Johann Mattheson and the ideal of the Perfect Musician
Keywords:Musical Rhetoric in Johann Mattheson, the ideal of the Perfect Musician, Musica Poetica in the 18th century
Der Vollkommene Capellmeister (“The perfect master of chapel”) is Johann Mattheson´s (1681‐1767) last and most ambitious work. It is also the most important writing belonging to the genre of musical preceptives known as Musica Poetica, a group of treatises edited between the 16th and 18th centuries which make systematic import of concepts of the rhetoric tradition in order to describe musical elements. In this article, we concentrate on the notion of the perfect music‐orator.
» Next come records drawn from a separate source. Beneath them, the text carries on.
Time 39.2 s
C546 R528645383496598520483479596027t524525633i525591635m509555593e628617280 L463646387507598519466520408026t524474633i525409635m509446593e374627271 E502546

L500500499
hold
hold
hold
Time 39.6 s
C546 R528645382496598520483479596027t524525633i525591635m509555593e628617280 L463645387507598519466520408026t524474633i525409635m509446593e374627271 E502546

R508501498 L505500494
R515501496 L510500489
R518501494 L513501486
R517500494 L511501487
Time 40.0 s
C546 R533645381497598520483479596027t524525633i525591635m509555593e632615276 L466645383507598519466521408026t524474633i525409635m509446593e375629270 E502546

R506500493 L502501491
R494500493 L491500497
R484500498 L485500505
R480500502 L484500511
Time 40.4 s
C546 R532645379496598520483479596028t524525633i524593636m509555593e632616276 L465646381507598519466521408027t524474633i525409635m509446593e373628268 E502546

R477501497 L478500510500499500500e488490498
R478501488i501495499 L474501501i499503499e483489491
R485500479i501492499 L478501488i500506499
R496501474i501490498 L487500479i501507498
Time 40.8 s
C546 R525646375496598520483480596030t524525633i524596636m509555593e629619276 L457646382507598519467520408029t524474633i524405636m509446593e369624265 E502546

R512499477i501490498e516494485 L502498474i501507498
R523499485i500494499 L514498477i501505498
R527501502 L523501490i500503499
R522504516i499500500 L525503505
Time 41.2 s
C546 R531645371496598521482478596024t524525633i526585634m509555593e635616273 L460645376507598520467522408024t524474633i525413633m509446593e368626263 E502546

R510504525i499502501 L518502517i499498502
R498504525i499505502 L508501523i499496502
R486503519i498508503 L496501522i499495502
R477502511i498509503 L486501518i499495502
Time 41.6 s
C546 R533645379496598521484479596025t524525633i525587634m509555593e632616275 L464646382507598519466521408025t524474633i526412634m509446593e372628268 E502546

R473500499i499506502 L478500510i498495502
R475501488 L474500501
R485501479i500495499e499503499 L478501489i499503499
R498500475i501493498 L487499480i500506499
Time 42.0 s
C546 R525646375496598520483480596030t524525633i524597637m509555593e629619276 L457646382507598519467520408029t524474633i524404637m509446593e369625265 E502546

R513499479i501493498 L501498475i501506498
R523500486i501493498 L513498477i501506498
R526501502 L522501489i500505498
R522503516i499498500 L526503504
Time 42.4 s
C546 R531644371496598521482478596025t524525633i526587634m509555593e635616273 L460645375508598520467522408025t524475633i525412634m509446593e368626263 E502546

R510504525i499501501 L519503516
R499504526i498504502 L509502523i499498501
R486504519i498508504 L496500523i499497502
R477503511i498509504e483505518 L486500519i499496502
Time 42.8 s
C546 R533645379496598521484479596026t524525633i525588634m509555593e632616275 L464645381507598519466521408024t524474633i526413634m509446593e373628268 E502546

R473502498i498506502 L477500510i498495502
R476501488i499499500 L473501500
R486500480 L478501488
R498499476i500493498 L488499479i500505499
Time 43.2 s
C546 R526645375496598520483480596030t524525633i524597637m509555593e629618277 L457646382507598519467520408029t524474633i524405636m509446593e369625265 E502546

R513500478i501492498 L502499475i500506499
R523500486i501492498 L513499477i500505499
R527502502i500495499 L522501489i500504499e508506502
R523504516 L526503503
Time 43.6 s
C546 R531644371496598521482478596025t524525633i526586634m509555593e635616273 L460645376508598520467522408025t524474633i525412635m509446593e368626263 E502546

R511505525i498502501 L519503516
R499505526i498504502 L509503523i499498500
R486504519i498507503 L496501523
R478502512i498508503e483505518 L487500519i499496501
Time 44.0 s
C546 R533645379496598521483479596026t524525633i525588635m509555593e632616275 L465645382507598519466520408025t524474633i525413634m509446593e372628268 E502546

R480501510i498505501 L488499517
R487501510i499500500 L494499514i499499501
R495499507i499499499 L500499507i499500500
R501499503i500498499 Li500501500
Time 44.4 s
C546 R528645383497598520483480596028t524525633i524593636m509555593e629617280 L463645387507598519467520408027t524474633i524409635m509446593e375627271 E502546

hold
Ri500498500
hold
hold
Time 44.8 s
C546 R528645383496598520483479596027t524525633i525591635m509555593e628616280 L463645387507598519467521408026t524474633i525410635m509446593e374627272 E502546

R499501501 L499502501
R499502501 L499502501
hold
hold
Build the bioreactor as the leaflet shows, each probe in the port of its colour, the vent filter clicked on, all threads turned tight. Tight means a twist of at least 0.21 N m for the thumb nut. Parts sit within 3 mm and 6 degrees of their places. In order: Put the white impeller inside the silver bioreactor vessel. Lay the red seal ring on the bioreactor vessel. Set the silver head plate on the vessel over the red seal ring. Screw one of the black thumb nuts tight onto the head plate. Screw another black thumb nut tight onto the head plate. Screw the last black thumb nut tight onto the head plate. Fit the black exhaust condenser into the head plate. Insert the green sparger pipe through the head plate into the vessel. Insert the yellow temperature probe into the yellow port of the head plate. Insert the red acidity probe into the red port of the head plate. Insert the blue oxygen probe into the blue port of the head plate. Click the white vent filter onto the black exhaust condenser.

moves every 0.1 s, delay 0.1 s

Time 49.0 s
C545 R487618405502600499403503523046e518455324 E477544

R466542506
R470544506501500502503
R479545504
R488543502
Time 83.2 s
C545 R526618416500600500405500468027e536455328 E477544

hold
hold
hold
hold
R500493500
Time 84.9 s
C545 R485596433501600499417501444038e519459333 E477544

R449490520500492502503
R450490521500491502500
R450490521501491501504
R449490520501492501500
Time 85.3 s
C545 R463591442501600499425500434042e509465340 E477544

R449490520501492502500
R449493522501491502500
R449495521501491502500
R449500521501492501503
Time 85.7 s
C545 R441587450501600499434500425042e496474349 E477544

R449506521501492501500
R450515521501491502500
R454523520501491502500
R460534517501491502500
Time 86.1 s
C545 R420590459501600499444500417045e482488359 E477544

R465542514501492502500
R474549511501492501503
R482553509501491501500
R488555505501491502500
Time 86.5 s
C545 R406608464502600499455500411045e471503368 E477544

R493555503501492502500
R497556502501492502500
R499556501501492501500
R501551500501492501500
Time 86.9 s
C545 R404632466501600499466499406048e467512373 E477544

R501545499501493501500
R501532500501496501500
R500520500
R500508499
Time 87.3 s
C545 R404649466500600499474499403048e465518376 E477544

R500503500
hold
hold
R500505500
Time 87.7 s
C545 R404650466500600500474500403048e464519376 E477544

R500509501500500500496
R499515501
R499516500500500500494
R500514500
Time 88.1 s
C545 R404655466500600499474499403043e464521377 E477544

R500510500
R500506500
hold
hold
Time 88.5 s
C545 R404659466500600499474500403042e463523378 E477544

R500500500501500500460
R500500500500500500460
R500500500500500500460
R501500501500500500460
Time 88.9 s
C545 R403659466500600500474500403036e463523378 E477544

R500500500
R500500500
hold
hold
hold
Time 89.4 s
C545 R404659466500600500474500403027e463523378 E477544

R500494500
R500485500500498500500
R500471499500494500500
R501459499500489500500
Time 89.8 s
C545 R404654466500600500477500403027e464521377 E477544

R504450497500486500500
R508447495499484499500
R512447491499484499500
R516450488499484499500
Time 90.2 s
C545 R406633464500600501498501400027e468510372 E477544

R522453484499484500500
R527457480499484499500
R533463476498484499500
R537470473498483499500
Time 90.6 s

First, we examine the manner by which Mattheson represents himself in his autobiography, not as an individual subject, but as a type – humanist, cortesan, christian, lutheran – suggesting a reading of this work from the poetic‐rhetorical perspective. This allows us to also discuss the potential addressees of this work. This article also shows how Mattheson emulates commonplaces already presented in latin rhetoric handbooks, especially De Oratore, by Cicero, and Intitutio Oratoria, by Quintilian, when he discusses the perfect Kapellmeister. Finally, we will examine commonplaces directly connected to the idea of the Perfect Musician: the possibility to attain perfection and the requirements to accomplish it, as well as the contribution of nature and art and the importance of nonmusical knowledge to perform this task.